Brownouts Vs. Blackouts.

NetworksFirst.com has recently created an online “Impact of Network Downtime” calculator, which you can use to estimate how much money it would cost if your network went down.  It makes a compelling case for fault management and worrying about outages.

However, the cost of poor application performance is harder to quantify – or at least, requires more sophisticated tools and data – than the cost of fault.  That may be the reason that many companies still consider fault management, and not performance management, to be the core responsibility of the IT team. Our most recent research conducted with Ashton, Metzler & Associates bears this out:

Fifty percent of respondents indicated that they measure and report on the mean time to repair (MTTR) for a network or application outage. However, only thirty percent confirmed they actually measure and report on the MTTR for degraded application performance, revealing a continuing legacy of fault and availability management over performance management.

As technology has improved, fault performance problems have, for the most part, been solved.  It’s no longer a distinguishing feature for a network service provider to promise 99.999% uptime.  The next big challenge is maintaining good performance throughout the network.

But in many ways, it’s a hard sell, because unlike a fault cost calculator, it’s difficult to show you exactly why you need performance management tools until you have the more nuanced calculation of what poor performance costs your business. What’s the difference in employee productivity when an application is 10% slower, 50% slower?

These types of metrics have typically been calculated for customer facing applications like Web retailers, but getting the data for internal IT users has been far less popular since it’s considered a soft cost in some arenas. But it really starts to add up if you pay attention.

One NetQoS customer said their typical critical business application “brownout” (before deploying NetQoS products) cost them $6000 per hour and they had about 20 of these per year, each taking about six hours to isolate and resolve. That’s $720k gone per year due to poor application performance ($6k * 6 hours * 20 events = $720k/year).
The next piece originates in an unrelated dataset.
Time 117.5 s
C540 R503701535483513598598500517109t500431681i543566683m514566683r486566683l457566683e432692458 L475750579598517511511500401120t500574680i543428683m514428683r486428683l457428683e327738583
True, the brownout costs less per hour than most estimates you see for out-and-out downtime, but they occur a lot more frequently.

It took some investigation and understanding on the customer end to establish the value of different applications, who was using them, and then run the numbers, but now they have some idea of the cost of all of those shades of gray between up and down and this helps them justify their investments in technology and process improvements to reduce the brownouts as well as the blackouts.
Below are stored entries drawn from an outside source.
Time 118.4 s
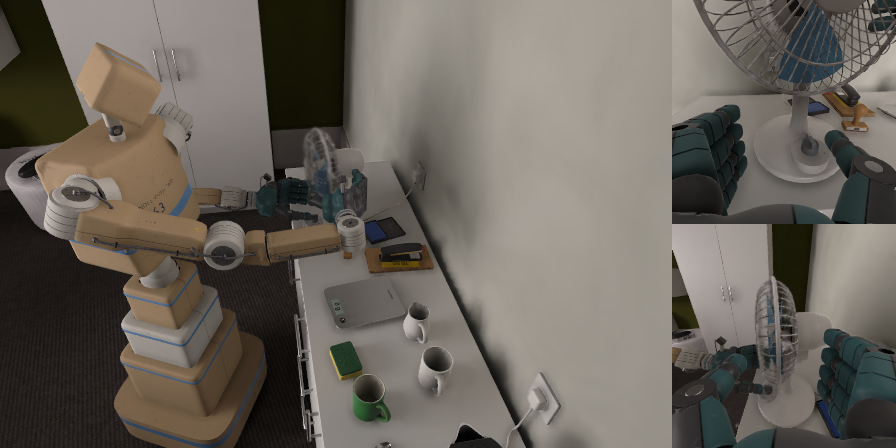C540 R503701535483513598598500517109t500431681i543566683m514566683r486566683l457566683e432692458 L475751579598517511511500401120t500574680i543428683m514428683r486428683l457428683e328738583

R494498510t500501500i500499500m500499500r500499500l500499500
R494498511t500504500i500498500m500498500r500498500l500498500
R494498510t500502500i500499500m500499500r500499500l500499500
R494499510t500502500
This is why vendors, such as ourselves, are willing to come out and have a conversation and demo with your company.

But even so, consider this idea as an inaccurate but useful shorthand in the form of a Zen koan: If the network is so slow that nothing gets done, is it any different than if the network were down all together?  And what is the difference between a network down for half a day than a network that takes twice as long to get anything done for a full day?

And if a computer goes down in the woods, but no one receives an error message, did it really have an error at all? And what is the sound of one router crashing?